All of this was made possible by an earnest but misled father who behaved just as Commissarina Monaco prescribed: He contacted the Feds to report that his son was displaying "dangerous" attitudes.
In addition to being informants, the Feds want parents to act as terrorism recruiters, identifying troubled young people -- usually boys -- who can be fed into the FBI's Homeland Security Theater apparatus.
Cooperative parents who fulfill that supposed obligation should understand that they are acting as target-spotters, as well. Ms.

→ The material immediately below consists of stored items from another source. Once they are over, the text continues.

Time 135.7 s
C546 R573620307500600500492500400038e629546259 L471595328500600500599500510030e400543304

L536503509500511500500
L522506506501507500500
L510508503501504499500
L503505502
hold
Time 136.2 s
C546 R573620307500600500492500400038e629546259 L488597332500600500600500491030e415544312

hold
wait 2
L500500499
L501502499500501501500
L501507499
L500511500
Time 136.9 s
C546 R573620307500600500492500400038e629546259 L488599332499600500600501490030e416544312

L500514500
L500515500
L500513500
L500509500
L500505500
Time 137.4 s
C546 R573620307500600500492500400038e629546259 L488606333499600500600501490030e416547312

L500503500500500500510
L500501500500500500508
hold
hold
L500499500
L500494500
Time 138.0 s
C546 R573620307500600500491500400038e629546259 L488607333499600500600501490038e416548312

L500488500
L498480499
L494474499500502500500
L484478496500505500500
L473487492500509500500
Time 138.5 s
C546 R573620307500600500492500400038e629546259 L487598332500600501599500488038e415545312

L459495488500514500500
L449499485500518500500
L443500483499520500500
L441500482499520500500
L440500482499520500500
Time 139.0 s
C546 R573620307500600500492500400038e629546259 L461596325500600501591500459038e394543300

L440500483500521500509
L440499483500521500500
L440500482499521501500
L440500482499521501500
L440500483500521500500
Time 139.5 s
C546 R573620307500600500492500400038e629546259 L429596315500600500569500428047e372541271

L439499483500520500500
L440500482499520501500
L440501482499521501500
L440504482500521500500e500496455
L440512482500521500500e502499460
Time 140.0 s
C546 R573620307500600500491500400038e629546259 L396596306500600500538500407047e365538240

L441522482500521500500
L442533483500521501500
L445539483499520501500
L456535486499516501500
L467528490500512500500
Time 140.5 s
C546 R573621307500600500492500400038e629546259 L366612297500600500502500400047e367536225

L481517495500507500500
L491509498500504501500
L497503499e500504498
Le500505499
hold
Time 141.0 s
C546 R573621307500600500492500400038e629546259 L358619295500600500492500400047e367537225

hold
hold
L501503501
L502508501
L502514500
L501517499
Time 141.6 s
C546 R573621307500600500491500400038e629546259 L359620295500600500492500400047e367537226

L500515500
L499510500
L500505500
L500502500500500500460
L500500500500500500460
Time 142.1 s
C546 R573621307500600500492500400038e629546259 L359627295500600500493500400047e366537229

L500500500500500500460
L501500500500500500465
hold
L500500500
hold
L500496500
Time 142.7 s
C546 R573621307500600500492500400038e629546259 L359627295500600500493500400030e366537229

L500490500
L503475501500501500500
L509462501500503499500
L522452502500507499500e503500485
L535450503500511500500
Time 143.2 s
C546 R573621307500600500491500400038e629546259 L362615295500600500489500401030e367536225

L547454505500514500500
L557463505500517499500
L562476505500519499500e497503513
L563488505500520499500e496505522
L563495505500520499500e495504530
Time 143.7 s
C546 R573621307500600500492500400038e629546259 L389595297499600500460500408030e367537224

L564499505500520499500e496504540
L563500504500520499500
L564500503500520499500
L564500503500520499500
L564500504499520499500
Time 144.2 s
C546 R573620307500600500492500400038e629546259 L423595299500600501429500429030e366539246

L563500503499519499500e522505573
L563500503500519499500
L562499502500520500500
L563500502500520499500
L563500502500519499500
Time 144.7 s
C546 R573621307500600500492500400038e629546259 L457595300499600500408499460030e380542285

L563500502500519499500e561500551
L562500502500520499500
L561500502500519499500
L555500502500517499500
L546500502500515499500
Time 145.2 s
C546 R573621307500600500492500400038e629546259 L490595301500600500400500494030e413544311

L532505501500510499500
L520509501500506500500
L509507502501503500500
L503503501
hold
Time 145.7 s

Monaco fills the position once occupied by incumbent CIA chief John Brennan, who had previously been the keeper of the "Kill List" used by Barack Obama and other key advisers during Tuesday meetings in which targets for drone strikes are identified.
A May 29, 2012 New York Times report of one of this secretive committee's meetings described a roster of "15 Qaeda suspects" in northern Africa, many whom "were teenagers, including a girl who looked even younger than her 17 years." Several of the prospective drone targets, the paper points out, "were Americans."
This was the same process that, about eight months earlier, led to the Obama Regime's drone murder of 16-year-old Abdulrahman al-Awlaki, whose only crime was to be the son of a man regarded as an enemy of the State. There's compelling evidence that Abdulrahman's execution was official retaliation against the Awlaki family for refusing to help the Regime track down and kill the boy's father, militant Islamic Anwar al-Awlaki.
Monaco's speech makes it clear that the Regime expects parents to turn in their politically troublesome children. The murder of Abdulrahman al-Awlaki demonstrates what the Regime is willing to do in order to punish families who refuse to collaborate.